Выбрать главу

Попрежнему прислонившись к спинке кресла, так что верхняя часть ее тела время от времени заставляла двигаться колеса, придавая ей вид мрачного, ускользающего призрака, она подняла руку, точно заслоняясь ладонью, и пристально смотрела на сына, не произнося ни слова.

— В разгаре торговых операций, ради наживы, — я начал говорить, матушка, и должен договорить до конца, — кто-нибудь мог быть жестоко обманут, обижен, разорен. Вы были движущей силой всех этих операций до моего рождения, ваш дух руководил делами отца в течение двух десятилетий. Вы можете успокоить мои сомнения, если только захотите помочь мне выяснить истину. Захотите ли вы, матушка?

Он остановился в надежде, что она ответит. Но ее крепко стиснутые губы были так же недвижимы, как седые волосы, разделенные на две пряди.

— Если можно восстановить чьи-либо права, если можно вознаградить кого-либо за несправедливость, сделаем это. Скажу более, матушка, если мои средства окажутся достаточными, позвольте сделать это мне. Я видел так мало радости от денег; они, насколько мне известно, принесли так мало спокойствия этому дому и всем, кто находится в связи с ним, что я ценю их меньше, чем кто-либо другой. Они доставят мне только тоску и горе, если я буду мучиться подозрением, что они омрачили последние минуты моего отца угрызениями совести и что они не принадлежали мне по правде и справедливости.

На обшитой панелями стене висел шнурок колокольчика в двух или трех ярдах от конторки. Быстрым и неожиданным движением ноги она откатила кресло к стене и сильно дернула за шнурок, продолжая заслоняться ладонью, как щитом, точно он замахнулся на нее, а она готовилась отразить удар.

В комнату вбежала девушка с испуганным лицом.

— Пошлите ко мне Флинтуинча.

Девушка исчезла, и почти в ту же минуту старик очутился на пороге.

— Ну что? Уж началась потасовка, началась? — сказал он холодным тоном, поглаживая себе челюсти. — Я так и думал Я был уверен в этом!

— Флинтуинч, — сказала мать, — посмотрите на моего сына. Посмотрите на него.

— Ну, я смотрю на него, — сказал Флинтуинч.

Она вытянула руку, которой защищалась, как щитом, и указала на предмет своего гнева.

— Почти в самый час своего возвращения, прежде чем грязь на сапогах его успела обсохнуть, он поносит своего отца перед своей матерью. Предлагает своей матери шпионить, выслеживать вместе с ним сделки отца за всю его жизнь! Намекает, что блага мира сего, которые мы собирали в поте лица, работая с утра до ночи, надрываясь, изнывая, отказывая себе во всем, что блага эти награблены нами, и спрашивает, кому их отдать в возмездие за обиды и несправедливость!

Хотя в словах ее звучало бешенство, но самообладание не изменило ей; она говорила даже тише, чем обыкновенно, отчетливо произнося все слова.

— Возмездие! Да, конечно. Легко ему говорить о возмездии, — ему, который только что приехал из чужих краев, где слонялся ради развлечения и удовольствия. Но пусть он посмотрит на меня в этой темнице, в этих оковах. Я терплю безропотно, потому что это возмездие предназначено мне за мои грехи. Возмездие! Разве его нет здесь, в этой комнате?
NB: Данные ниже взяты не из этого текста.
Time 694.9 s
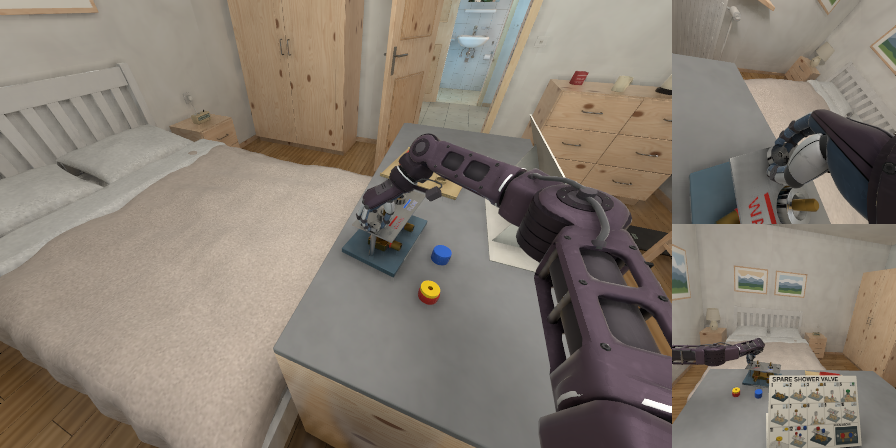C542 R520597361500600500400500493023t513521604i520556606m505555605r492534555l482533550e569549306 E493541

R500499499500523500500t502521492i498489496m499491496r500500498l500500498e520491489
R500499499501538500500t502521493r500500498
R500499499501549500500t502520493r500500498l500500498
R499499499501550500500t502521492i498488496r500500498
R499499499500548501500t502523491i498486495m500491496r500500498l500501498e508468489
Разве его не было здесь в течение пятнадцати лет?

Так сводила она счеты с небесами, отмечая свои взносы, тщательно подводя итог и требуя соответственного вознаграждения. Она поражала только энергией и пафосом, которые вносила в этот торг. Тысячи людей, каждый по-своему, ежедневно заключают подобные сделки.
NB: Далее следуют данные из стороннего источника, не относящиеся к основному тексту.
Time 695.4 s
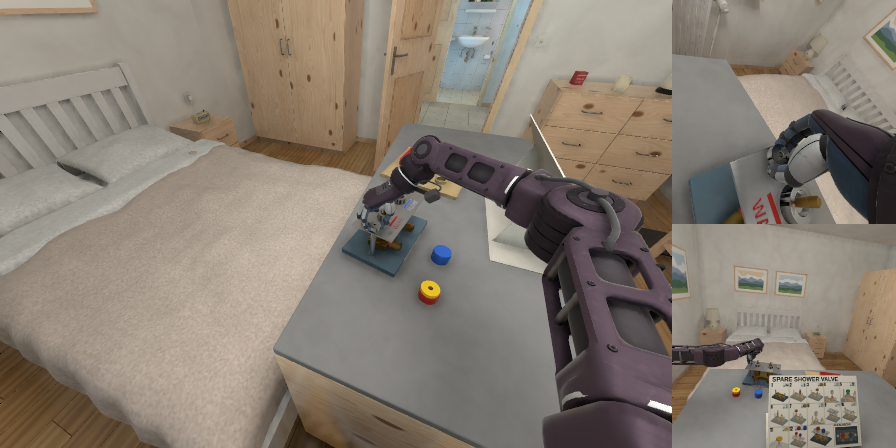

— Флинтуинч, дайте мне книгу!

Старик подал ей книгу. Она вложила два пальца между ее листами, закрыла над ними книгу и с угрозой протянула ее сыну.
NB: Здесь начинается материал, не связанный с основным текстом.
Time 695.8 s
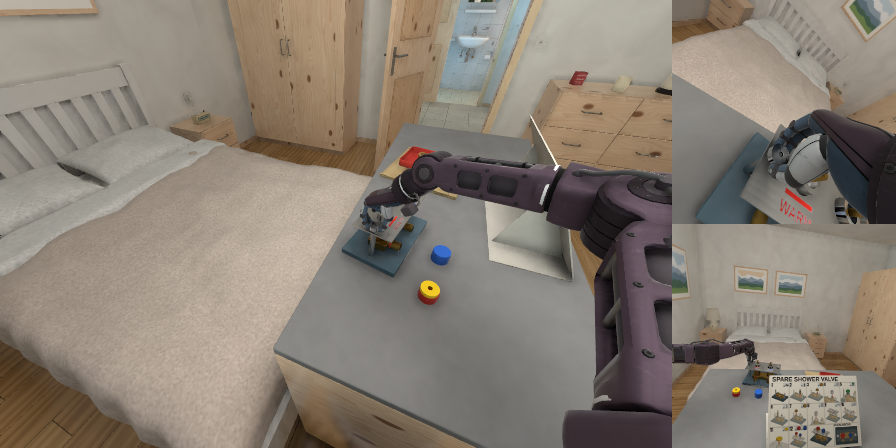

— В старые времена, Артур, о которых говорится в этой книге, были благочестивые люди, взысканные милостью господа, которые прокляли бы своих сыновей за меньший проступок, обрекли бы на гибель их, и целые племена, давшие им приют, обрекли бы на гибель, на отлучение от бога и людей, на истребление всех, вплоть до грудного младенца. Но я только скажу тебе, что если ты еще раз возобновишь этот разговор, то я отрекусь от тебя; я прогоню тебя из дому, так что лучше бы тебе было от колыбели не знать матери. Я навсегда откажусь видеть и слышать о тебе. И если после всего этого ты придешь в эту темную комнату взглянуть на мой труп, из него выступит кровь, если только я в силах буду сделать это, когда ты подойдешь ко мне!